In this direction, the experiments in Sakare station carried out by V. Demetraze showed good results. Dzelshavi wine revealed very useful material for champagne. The samples of champagne from Sakare received high estimation- 7.1 points -at a closed meeting of the Degustation Commission in the Institute of Viticulture and Enology in 1938, where it was characterized as a pure, light, harmonious wine – appropriate material for champagne. It also received high estimation in 1940 and in the following years. For example, the wine made from the 1940 yield of Dzelshavi was evaluated as bright red, pure, energetic, quite full and cheerful; while the wine of the 1944 yield was described as transparent, with the coloring of pomegranate, having a pleasant taste and well expressed original aroma. The wine of the 1947 yield of Dzelshavi also got a high estimation, being described as dark cornel-colored, light, cheerful, having a well expressed aroma and taste. To characterize the chemical structure of the wine of Dzelshavi, below are presented the results of the chemical analysis conducted in Sakare testing station (see Table 8).

Cx8

As Table 8 indicates, the wine of Dzelshavi is quite rich in chemical structure, while its strength in consideration of the particular districts and years comes to 13.6 o. The acidity rarely falls below 6%. According to chemical structure, this grapevine variety completely satisfies the requirements stated for quality table wine. However, with these characteristics it is more extensively engaged in the champagne industry, and is used for lightening fuller and fleshier wines, complementing them with cheerfulness. In addition to table wine, Dzelshavi is very prospective for use in the making of non-alcoholic grape juice and spirits. 

GENERAL EVALUATION AND DISTRIBUTION BY DISTRICT

Dzelshavi is a local, very productive grapevine variety, mostly distributed in the districts of Imereti, particularly in its central districts. The grape of Dzelshavi is used for making original table red wine and quality material for champagne. However, as it is cultivated together with other grapevine varieties, it is generally pressed and used as an admixture wine, as for example, the mix wine of Dzelshavi with either Mgaloblishvili or Otskhanuri Safere.

Presently, the harvest of Dzelshavi from Maiakovski and Zestafoni is dedicated to champagne. In other districts its grape is used for making pure wine or as a red mixing wine with other grapevine varieties. 
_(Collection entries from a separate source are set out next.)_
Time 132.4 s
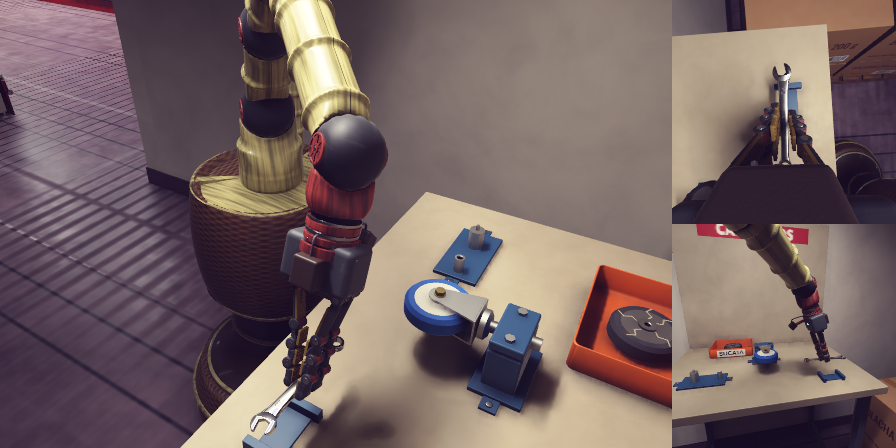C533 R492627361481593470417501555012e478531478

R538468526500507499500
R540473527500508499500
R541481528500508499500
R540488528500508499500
Among the positive characteristics of Dzelshavi are its relatively high productivity, quite good resistance to powdery mildew, comparatively early ripening and use for table and champagne wines as well as for grape juice.

The negative characteristics of Dzelshavi include of low quality of production, and sensitivity to downy mildew and rot. 

Dzelshavi as useful for champagne and is recommended for wide distribution in viticulture districts which are dedicated to champagne industry. It can be cultivated in the southern viticulture regions of the Soviet Union in order for use as champagne and spirits.